A Briton and an American were sentenced to prison on Friday on charges of illegally trading in the personal details of Chinese citizens after they testified they bought such information to help companies combat fraud.
Peter Humphrey and Yingzeng Yu, a married couple, operated a firm in Shanghai that helped companies screen potential business partners and employees. Their arrest last August sent a chill through foreign businesses. It came as Beijing tightened controls over information and prompted warnings that investigation of legitimate matters might be curtailed.
After a one-day trial, Humphrey was sentenced by the Shanghai No. 1 Intermediate Court to 2 1/2 years in prison to be followed by expulsion from China. Yu was sentenced to two years.
Humphrey was also fined 200,000 yuan ($32,000) and Yu 150,000 yuan ($25,000). The maximum possible penalty for illegally selling or providing personal information about Chinese citizens is three years in prison plus fines.
The judge, Yu Jian, said the defendants have 10 days to appeal once a written verdict is issued.
“Very sad about the court’s verdict, but I hope that the authorities will take into account their poor health condition,” the couple’s 19-year-old son, Harvey, told reporters outside the courthouse.
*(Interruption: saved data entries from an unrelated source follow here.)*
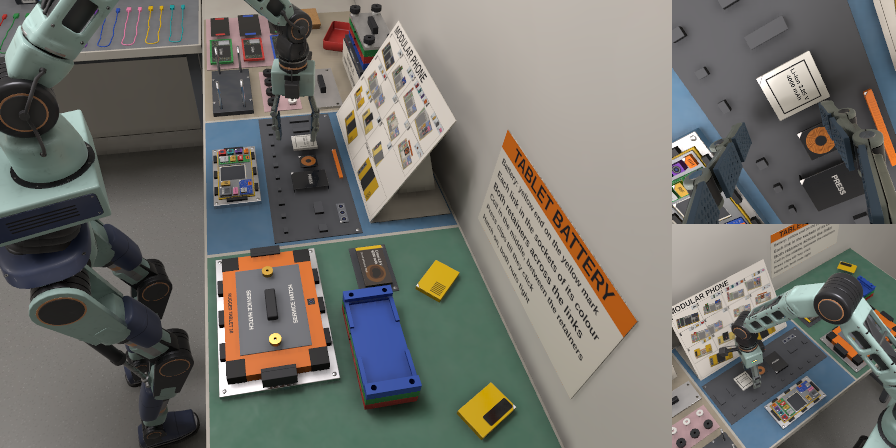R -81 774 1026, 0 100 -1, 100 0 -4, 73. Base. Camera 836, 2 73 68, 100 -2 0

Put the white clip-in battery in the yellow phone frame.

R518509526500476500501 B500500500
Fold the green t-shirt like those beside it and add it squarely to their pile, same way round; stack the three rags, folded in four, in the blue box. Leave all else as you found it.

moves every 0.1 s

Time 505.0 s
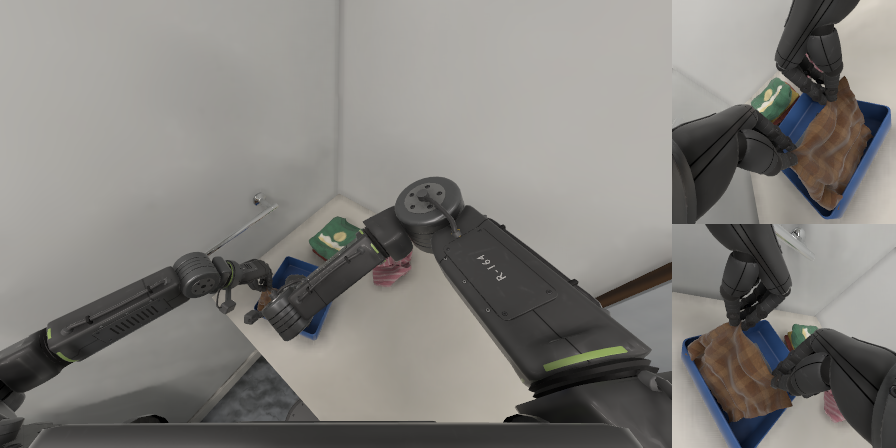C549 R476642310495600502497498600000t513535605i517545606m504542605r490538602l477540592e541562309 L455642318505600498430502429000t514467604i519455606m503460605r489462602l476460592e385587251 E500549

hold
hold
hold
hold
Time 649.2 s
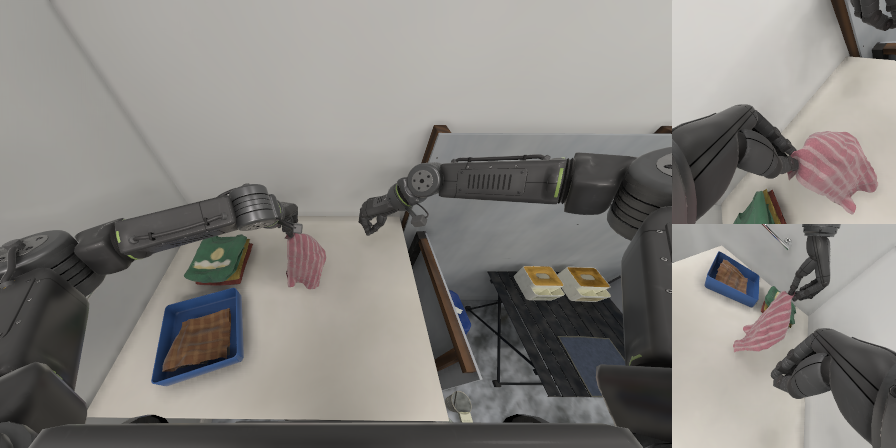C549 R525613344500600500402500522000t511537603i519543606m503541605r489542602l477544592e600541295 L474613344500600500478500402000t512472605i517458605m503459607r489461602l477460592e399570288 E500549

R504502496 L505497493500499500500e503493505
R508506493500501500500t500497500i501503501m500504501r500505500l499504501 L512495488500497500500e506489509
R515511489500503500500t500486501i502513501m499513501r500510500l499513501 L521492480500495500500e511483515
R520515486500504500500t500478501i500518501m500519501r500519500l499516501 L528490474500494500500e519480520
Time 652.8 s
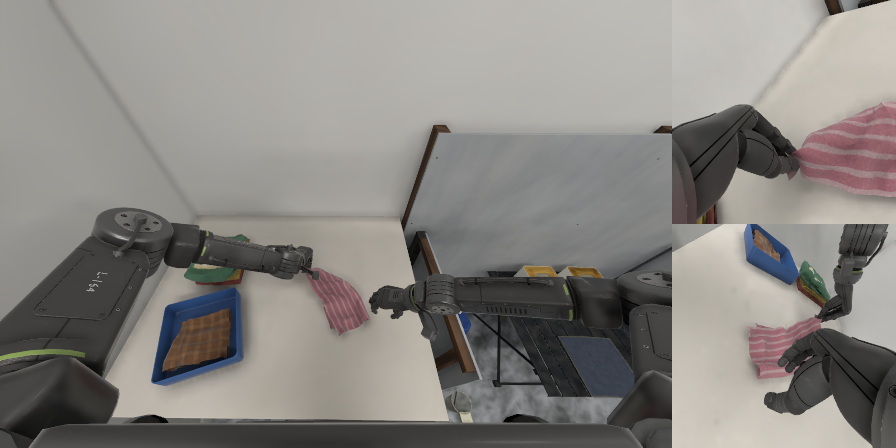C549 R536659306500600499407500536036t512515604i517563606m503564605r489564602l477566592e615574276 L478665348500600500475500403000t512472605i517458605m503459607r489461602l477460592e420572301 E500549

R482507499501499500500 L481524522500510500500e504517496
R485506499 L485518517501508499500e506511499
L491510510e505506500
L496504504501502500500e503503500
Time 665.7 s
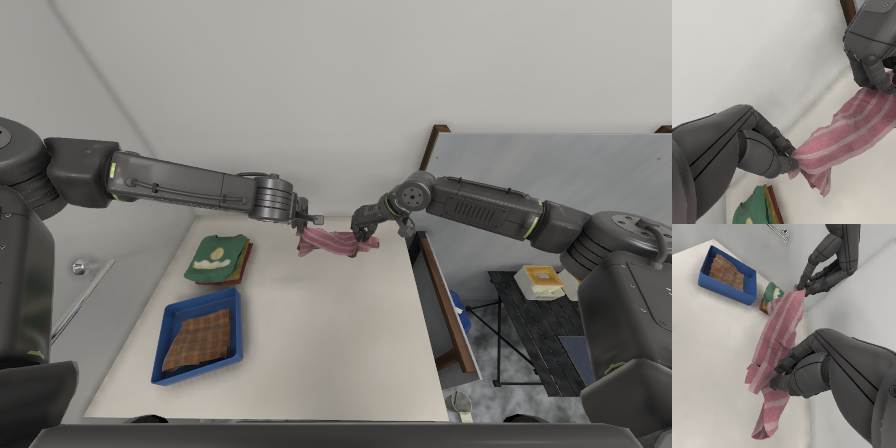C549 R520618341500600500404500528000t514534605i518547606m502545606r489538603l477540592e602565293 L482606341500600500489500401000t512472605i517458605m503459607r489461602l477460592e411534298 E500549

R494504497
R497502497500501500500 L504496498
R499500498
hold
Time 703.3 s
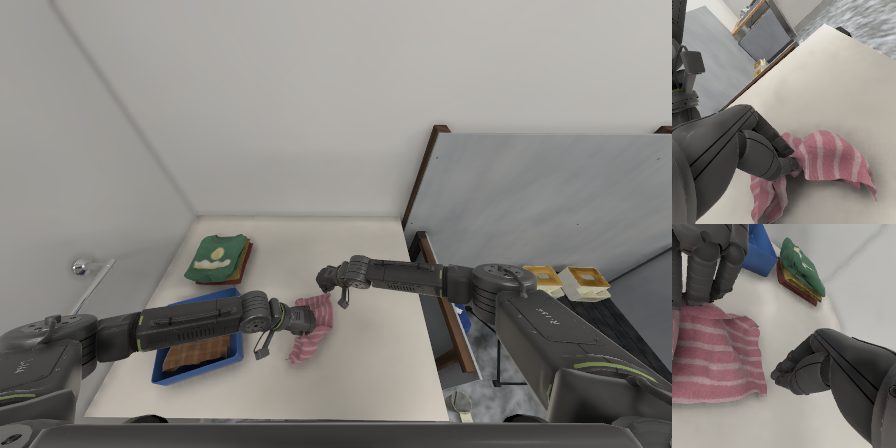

Humphrey and Yu acknowledged having obtained personal details about Chinese nationals but said legal restrictions on such information were unclear.
Testifying in court Friday, Yu said 90 to 95 percent of the data they obtained came from household registrations that list family members and their birthdates.
Yu said such information was useful in revealing misconduct such as an employee setting up a competing company under a relative’s name. She said the firm was paid 20,000 to 200,000 yuan ($3,200 to $32,000) per case.
“The purpose of our obtaining individual information was to help prevent and fight corporate internal corruption,” Yu said, according to a transcript released by the court.
Shanghai police have said reports prepared by Humphrey and Yu for clients “seriously violated the legitimate rights of citizens.” They contained home addresses and information on family members, real estate and vehicles. Clients included manufacturers, law firms and financial institutions.
Such information can make clear who controls a company or reveal family ties that might lead to conflicts of interest in a secretive Chinese business world dominated by behind-the-scenes connections. But the ability of investigators to reveal such links might alarm political leaders who want to hide wealth amassed by their family, and business figures who profit from ties to the ruling Communist Party.
In 2012, Communist leaders were embarrassed by news reports that disclosed details of the family wealth of Xi Jinping, the new ruling party leader, and Wen Jiabao, who was premier at that time.
Humphrey and Yu worked under contract for British pharmaceutical giant GlaxoSmithKline, which is accused in a separate case of bribing Chinese doctors and hospitals to use its products. Authorities have not indicated whether the two cases are linked.
Earlier Friday, Harvey Humphrey criticized GSK, which he said made trouble for his parents by hiring them for an investigation that “trod on several powerful toes.”
“The root of the problem really from where I’m sitting is the way GSK behaved in this matter,” he told London-based broadcaster Sky News.
GSK has said it hired the couple to investigate a security breach but not bribery allegations.
In July, Humphrey said on state television that he felt “betrayed and used” by Glaxo. He said he found out during his investigation that the bribery claims were true and said he would not have carried out the probe if he had known about them earlier.
A conviction appeared almost certain after state television showed Humphrey last year saying he used “illegal means” to obtain information.
Humphrey and Yu’s firm, ChinaWhys Ltd., said on its website it specialized in “discreet risk mitigation solutions” and investigations “walking multinationals through the labyrinth of opportunity, risk and unfamiliar cultural environment.”
At the time of their Aug. 16 arrest last year, Shanghai police said they were investigating 126 people on suspicion of improperly gathering personal information and had detained 35. Few details of the other cases have been released.
Beijing began tightening control over corporate information in early 2012 after Chinese companies were hit by disclosures about possible financial misconduct.
Possibly in response to that, regulations issued in February 2012 prohibit government agencies from disclosing financial or commercial information about a company without its permission.
That made it harder for companies to investigate potential partners or acquisition targets to find liabilities or conflicts of interest. Known as “due diligence,” it is a common practice in other countries.
Friday’s verdict identified three Chinese investigators from whom Humphrey said he purchased information. He said they obtained it from law firms and other sources.
Yu said that since 2011, the firm had significantly reduced the amount of personal information it gathered.